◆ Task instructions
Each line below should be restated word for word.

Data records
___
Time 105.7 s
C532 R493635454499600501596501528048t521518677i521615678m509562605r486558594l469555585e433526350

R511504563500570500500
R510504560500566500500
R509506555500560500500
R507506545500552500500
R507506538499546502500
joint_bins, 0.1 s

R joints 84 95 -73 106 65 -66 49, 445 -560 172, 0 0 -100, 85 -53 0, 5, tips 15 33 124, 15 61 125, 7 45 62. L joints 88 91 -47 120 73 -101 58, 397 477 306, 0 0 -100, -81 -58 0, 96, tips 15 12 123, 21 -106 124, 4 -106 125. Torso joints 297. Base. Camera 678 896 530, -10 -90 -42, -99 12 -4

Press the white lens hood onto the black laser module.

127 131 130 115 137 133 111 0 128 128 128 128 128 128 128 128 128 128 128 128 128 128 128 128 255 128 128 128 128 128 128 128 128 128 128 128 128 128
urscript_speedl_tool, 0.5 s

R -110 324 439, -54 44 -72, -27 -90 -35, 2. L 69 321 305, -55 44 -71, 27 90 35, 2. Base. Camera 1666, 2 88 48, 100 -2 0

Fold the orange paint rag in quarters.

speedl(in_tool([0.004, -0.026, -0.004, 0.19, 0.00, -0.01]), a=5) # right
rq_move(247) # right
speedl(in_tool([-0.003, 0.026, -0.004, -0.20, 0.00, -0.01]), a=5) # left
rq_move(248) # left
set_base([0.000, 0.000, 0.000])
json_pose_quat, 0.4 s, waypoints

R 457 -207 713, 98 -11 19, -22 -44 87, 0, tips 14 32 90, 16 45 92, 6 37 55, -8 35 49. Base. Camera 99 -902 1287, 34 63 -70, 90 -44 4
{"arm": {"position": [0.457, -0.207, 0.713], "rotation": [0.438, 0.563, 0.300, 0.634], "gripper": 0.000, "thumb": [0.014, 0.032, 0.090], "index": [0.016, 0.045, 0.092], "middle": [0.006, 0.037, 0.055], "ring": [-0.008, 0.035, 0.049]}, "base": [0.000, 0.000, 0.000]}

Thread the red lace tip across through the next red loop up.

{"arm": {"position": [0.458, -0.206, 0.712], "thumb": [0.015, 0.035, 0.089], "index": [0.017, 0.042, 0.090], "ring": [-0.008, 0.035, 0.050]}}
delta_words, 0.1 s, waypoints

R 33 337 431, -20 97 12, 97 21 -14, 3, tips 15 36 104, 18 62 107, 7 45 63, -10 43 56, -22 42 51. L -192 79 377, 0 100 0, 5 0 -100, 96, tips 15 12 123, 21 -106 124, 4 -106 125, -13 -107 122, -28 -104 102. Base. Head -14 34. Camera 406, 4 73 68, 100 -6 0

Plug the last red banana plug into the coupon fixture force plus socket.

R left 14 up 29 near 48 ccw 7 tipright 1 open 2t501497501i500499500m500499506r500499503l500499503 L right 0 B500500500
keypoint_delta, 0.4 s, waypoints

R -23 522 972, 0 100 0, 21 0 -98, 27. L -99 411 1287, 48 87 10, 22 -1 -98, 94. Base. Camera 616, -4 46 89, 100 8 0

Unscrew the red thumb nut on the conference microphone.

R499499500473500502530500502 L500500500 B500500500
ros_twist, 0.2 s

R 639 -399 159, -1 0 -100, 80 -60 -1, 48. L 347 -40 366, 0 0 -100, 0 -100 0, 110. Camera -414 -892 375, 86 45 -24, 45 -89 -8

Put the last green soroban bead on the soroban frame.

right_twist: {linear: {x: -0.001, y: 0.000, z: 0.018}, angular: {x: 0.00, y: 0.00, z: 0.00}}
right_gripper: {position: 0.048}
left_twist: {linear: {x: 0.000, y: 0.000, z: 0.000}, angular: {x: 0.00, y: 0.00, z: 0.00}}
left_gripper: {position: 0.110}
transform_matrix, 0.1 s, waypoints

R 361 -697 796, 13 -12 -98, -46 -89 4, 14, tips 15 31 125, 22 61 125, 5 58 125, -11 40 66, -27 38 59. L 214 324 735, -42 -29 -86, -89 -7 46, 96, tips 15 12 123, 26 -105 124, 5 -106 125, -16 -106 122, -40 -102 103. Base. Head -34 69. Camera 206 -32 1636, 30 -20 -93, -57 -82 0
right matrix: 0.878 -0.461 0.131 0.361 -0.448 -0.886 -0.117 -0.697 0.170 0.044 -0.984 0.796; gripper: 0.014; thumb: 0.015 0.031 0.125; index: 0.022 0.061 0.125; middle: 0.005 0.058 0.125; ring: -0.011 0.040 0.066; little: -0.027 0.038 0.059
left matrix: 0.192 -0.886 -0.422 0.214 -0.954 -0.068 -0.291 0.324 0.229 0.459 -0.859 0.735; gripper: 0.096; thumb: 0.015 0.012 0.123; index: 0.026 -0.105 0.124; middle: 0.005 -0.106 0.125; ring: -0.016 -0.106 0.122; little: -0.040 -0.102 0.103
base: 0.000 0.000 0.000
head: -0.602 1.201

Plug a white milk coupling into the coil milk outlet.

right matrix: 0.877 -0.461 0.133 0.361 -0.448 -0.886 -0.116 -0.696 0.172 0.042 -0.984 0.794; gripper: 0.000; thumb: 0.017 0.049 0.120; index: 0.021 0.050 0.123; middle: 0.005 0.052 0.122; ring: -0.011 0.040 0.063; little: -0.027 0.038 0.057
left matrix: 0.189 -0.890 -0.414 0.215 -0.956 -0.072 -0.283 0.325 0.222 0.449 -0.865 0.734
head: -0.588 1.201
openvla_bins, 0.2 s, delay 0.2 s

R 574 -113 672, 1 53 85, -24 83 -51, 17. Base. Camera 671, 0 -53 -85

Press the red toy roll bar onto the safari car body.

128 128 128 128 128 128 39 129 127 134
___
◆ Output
Time 105.7 s
C532 R493635454499600501596501528048t521518677i521615678m509562605r486558594l469555585e433526350

R511504563500570500500
R510504560500566500500
R509506555500560500500
R507506545500552500500
R507506538499546502500
joint_bins, 0.1 s

R joints 84 95 -73 106 65 -66 49, 445 -560 172, 0 0 -100, 85 -53 0, 5, tips 15 33 124, 15 61 125, 7 45 62. L joints 88 91 -47 120 73 -101 58, 397 477 306, 0 0 -100, -81 -58 0, 96, tips 15 12 123, 21 -106 124, 4 -106 125. Torso joints 297. Base. Camera 678 896 530, -10 -90 -42, -99 12 -4

Press the white lens hood onto the black laser module.

127 131 130 115 137 133 111 0 128 128 128 128 128 128 128 128 128 128 128 128 128 128 128 128 255 128 128 128 128 128 128 128 128 128 128 128 128 128
urscript_speedl_tool, 0.5 s

R -110 324 439, -54 44 -72, -27 -90 -35, 2. L 69 321 305, -55 44 -71, 27 90 35, 2. Base. Camera 1666, 2 88 48, 100 -2 0

Fold the orange paint rag in quarters.

speedl(in_tool([0.004, -0.026, -0.004, 0.19, 0.00, -0.01]), a=5) # right
rq_move(247) # right
speedl(in_tool([-0.003, 0.026, -0.004, -0.20, 0.00, -0.01]), a=5) # left
rq_move(248) # left
set_base([0.000, 0.000, 0.000])
json_pose_quat, 0.4 s, waypoints

R 457 -207 713, 98 -11 19, -22 -44 87, 0, tips 14 32 90, 16 45 92, 6 37 55, -8 35 49. Base. Camera 99 -902 1287, 34 63 -70, 90 -44 4
{"arm": {"position": [0.457, -0.207, 0.713], "rotation": [0.438, 0.563, 0.300, 0.634], "gripper": 0.000, "thumb": [0.014, 0.032, 0.090], "index": [0.016, 0.045, 0.092], "middle": [0.006, 0.037, 0.055], "ring": [-0.008, 0.035, 0.049]}, "base": [0.000, 0.000, 0.000]}

Thread the red lace tip across through the next red loop up.

{"arm": {"position": [0.458, -0.206, 0.712], "thumb": [0.015, 0.035, 0.089], "index": [0.017, 0.042, 0.090], "ring": [-0.008, 0.035, 0.050]}}
delta_words, 0.1 s, waypoints

R 33 337 431, -20 97 12, 97 21 -14, 3, tips 15 36 104, 18 62 107, 7 45 63, -10 43 56, -22 42 51. L -192 79 377, 0 100 0, 5 0 -100, 96, tips 15 12 123, 21 -106 124, 4 -106 125, -13 -107 122, -28 -104 102. Base. Head -14 34. Camera 406, 4 73 68, 100 -6 0

Plug the last red banana plug into the coupon fixture force plus socket.

R left 14 up 29 near 48 ccw 7 tipright 1 open 2t501497501i500499500m500499506r500499503l500499503 L right 0 B500500500
keypoint_delta, 0.4 s, waypoints

R -23 522 972, 0 100 0, 21 0 -98, 27. L -99 411 1287, 48 87 10, 22 -1 -98, 94. Base. Camera 616, -4 46 89, 100 8 0

Unscrew the red thumb nut on the conference microphone.

R499499500473500502530500502 L500500500 B500500500
ros_twist, 0.2 s

R 639 -399 159, -1 0 -100, 80 -60 -1, 48. L 347 -40 366, 0 0 -100, 0 -100 0, 110. Camera -414 -892 375, 86 45 -24, 45 -89 -8

Put the last green soroban bead on the soroban frame.

right_twist: {linear: {x: -0.001, y: 0.000, z: 0.018}, angular: {x: 0.00, y: 0.00, z: 0.00}}
right_gripper: {position: 0.048}
left_twist: {linear: {x: 0.000, y: 0.000, z: 0.000}, angular: {x: 0.00, y: 0.00, z: 0.00}}
left_gripper: {position: 0.110}
transform_matrix, 0.1 s, waypoints

R 361 -697 796, 13 -12 -98, -46 -89 4, 14, tips 15 31 125, 22 61 125, 5 58 125, -11 40 66, -27 38 59. L 214 324 735, -42 -29 -86, -89 -7 46, 96, tips 15 12 123, 26 -105 124, 5 -106 125, -16 -106 122, -40 -102 103. Base. Head -34 69. Camera 206 -32 1636, 30 -20 -93, -57 -82 0
right matrix: 0.878 -0.461 0.131 0.361 -0.448 -0.886 -0.117 -0.697 0.170 0.044 -0.984 0.796; gripper: 0.014; thumb: 0.015 0.031 0.125; index: 0.022 0.061 0.125; middle: 0.005 0.058 0.125; ring: -0.011 0.040 0.066; little: -0.027 0.038 0.059
left matrix: 0.192 -0.886 -0.422 0.214 -0.954 -0.068 -0.291 0.324 0.229 0.459 -0.859 0.735; gripper: 0.096; thumb: 0.015 0.012 0.123; index: 0.026 -0.105 0.124; middle: 0.005 -0.106 0.125; ring: -0.016 -0.106 0.122; little: -0.040 -0.102 0.103
base: 0.000 0.000 0.000
head: -0.602 1.201

Plug a white milk coupling into the coil milk outlet.

right matrix: 0.877 -0.461 0.133 0.361 -0.448 -0.886 -0.116 -0.696 0.172 0.042 -0.984 0.794; gripper: 0.000; thumb: 0.017 0.049 0.120; index: 0.021 0.050 0.123; middle: 0.005 0.052 0.122; ring: -0.011 0.040 0.063; little: -0.027 0.038 0.057
left matrix: 0.189 -0.890 -0.414 0.215 -0.956 -0.072 -0.283 0.325 0.222 0.449 -0.865 0.734
head: -0.588 1.201
openvla_bins, 0.2 s, delay 0.2 s

R 574 -113 672, 1 53 85, -24 83 -51, 17. Base. Camera 671, 0 -53 -85

Press the red toy roll bar onto the safari car body.

128 128 128 128 128 128 39 129 127 134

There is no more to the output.